Гросс, Г.-А., Лахлуб, М.Ф., Анклин, К., Шультен, Х.-Р., и Стичер, О. (1988). Тевкриозид, фенилпропаноидный гликозид из Teucrium Chamaedrys. Фитохимия, 27, 1459–1463.
He, ZD, Lau, KM, Xu, HX, Li, PC и But, PPH (2000). Антиоксидантная активность фенилэтаноидных гликозидов из брэндизии шансов. Журнал этнофармакологии, 71, 483–486.
Кобаяши Х., Карасава Х. и Миясе Т. (1984). Исследования компонентов Cistanchis Herba. III. Выделение и структура новых фенилпропаноидных гликозидов, цистанозидов А и В. Химический и фармацевтический бюллетень, 32, 3009–3014.
Кобаяши Х., Огучи Х., Такидзава Н., Миясе Т., Уэно А., Усмангхани К. и др. (1987). Новые фенилэтаноидные гликозиды из Cistanche tubulosa (Schrenk) Hook. ФИ. Химический и фармацевтический бюллетень, 35, 3309–3314.
Лей, Л., Ян, Ф.К., Чжан, Т.И., Ту, П.Ф., Ву, Л.Дж. и Ито, Ю. (2001). Препаративное выделение и очистка актеозида и 2'-ацетилактеозида из Cistanches salsa (CA Mey) G. Beck с помощью противоточной хроматографии. Журнал хроматографии А, 912, 181–185.
Li, L., Tsao, R., Liu, ZQ, Liu, SY, Yang, R., Young, JC, et al. (2005). Выделение и очистка актеозида и изоактеозида из Plantago psyllium L. с помощью высокоскоростной противоточной хроматографии. Журнал хроматографии А, 1063, 161–169.
Ли, Л.Л., Ван, XW, и Ван, XF (1997). Антилипидное перекисное окисление и антирадикальное действие гликозидов травы цистанков. China Journal of Chinese Materia Medica, 22, 364–367.
Ли, Дж., Ван, П.Ф., Чжэн, Р.Л., Лю, З.М., и Цзя, З.Дж. (1993). Защита фенилпропаноидных гликозидов Pedicularis от окислительного гемолиза in vitro. Планта Медика, 59, 315–317.
Лу, MC (1998). Исследования седативного эффекта цистанхе пустынной. Журнал этнофармакологии, 59, 161–165.
Нисимура Х., Сасаки Х., Инагаки Н., Чин М. и Мицухаши Х. (1991). Девять гликозидов фенетилового спирта из Stachys szeboldzz. Фитохимия, 30, 965–969.
Ока Ф., Ока Х. и Ито Ю. (1991). Систематический поиск подходящих двухфазных систем растворителей для высокоскоростной противоточной хроматографии. Журнал хроматографии, 538, 99–108.

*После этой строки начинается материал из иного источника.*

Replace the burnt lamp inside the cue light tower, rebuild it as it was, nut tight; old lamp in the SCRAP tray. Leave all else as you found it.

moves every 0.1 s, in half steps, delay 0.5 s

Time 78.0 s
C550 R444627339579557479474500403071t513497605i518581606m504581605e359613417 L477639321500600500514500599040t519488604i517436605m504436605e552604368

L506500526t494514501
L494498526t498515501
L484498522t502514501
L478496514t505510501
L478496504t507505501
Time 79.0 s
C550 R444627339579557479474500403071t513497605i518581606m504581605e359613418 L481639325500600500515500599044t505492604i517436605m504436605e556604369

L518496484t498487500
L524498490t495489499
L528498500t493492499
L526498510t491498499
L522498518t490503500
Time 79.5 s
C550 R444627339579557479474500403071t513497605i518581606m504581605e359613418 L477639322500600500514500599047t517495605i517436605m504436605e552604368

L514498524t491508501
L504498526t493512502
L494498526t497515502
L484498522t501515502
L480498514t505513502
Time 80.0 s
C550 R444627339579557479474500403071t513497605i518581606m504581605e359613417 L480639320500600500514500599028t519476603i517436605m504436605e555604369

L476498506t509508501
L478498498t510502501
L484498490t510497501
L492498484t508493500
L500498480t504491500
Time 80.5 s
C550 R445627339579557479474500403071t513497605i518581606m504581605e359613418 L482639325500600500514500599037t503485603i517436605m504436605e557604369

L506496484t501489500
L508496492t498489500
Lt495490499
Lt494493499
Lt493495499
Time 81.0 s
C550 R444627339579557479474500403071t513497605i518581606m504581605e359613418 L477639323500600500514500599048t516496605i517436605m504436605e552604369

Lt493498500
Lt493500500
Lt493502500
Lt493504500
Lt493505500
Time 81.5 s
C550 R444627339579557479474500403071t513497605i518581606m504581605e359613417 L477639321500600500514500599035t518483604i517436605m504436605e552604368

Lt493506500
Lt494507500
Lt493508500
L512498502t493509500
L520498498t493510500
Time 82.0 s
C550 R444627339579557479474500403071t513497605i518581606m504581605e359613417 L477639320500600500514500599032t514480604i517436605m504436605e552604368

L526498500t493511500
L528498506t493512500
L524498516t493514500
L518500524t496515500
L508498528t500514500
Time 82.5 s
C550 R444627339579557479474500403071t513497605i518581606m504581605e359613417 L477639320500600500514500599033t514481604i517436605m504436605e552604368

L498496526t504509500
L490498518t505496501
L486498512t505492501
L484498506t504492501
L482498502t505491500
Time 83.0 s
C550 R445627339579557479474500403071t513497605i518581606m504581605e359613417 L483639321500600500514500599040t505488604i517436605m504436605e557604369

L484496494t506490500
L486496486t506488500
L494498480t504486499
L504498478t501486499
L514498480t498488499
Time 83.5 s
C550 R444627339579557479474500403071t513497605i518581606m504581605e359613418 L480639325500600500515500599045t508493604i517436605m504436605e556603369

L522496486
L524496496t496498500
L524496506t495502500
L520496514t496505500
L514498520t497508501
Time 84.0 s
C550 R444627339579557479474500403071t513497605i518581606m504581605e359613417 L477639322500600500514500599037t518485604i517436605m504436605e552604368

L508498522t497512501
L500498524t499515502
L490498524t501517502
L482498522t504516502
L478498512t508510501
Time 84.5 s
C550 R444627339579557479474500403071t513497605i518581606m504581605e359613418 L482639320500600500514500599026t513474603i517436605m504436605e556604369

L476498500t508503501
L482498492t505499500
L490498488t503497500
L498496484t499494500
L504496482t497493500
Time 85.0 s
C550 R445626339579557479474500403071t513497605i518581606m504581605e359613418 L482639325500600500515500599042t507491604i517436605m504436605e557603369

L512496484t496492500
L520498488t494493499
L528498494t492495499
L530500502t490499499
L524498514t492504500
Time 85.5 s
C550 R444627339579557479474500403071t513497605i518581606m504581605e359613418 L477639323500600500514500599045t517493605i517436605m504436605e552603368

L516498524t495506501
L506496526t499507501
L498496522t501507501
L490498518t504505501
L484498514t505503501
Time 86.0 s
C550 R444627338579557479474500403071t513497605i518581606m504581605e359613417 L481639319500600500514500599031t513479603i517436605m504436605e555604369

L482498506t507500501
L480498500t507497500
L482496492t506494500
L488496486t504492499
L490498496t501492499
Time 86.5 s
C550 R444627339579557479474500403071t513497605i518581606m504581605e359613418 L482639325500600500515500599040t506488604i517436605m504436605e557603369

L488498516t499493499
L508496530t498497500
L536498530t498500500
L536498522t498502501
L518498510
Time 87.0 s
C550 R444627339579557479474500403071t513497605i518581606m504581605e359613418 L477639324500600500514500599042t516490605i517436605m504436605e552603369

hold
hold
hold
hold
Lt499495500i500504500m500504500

Равн Х., Нишибе С., Сасахара М. и Ли Х. (1990). Фенольные соединения подорожника азиатского. Фитохимия, 29, 3627–3631.
Шаповаль, Э.С., Винтер де Варгас, М.Р., Чавес, К.Г., Бриди, Р., Зуанацци, Дж.А., и Энрикес, А.Т. (1998). Противовоспалительная и антиноцицептивная активность экстрактов и изолированных соединений Stachytarpheta cayennensis. Журнал этнофармакологии, 60, 53–59.
Шояма Ю., Мацумото М. и Нисиока И. (1987). Фенольные гликозиды из больных корней Rehmannia glutinosa Var. Пурпуреа. Фитохимия, 26, 983–986.
Ван, XW, Цзян, XY, Ву, LY и Ван, XF (2001). Очищающее действие гликозидов цистанхе пустынного на свободные радикалы и его защита от повреждения ДНК, вызванного ОН, in vitro. Журнал китайской фармакологии, 36, 29–31.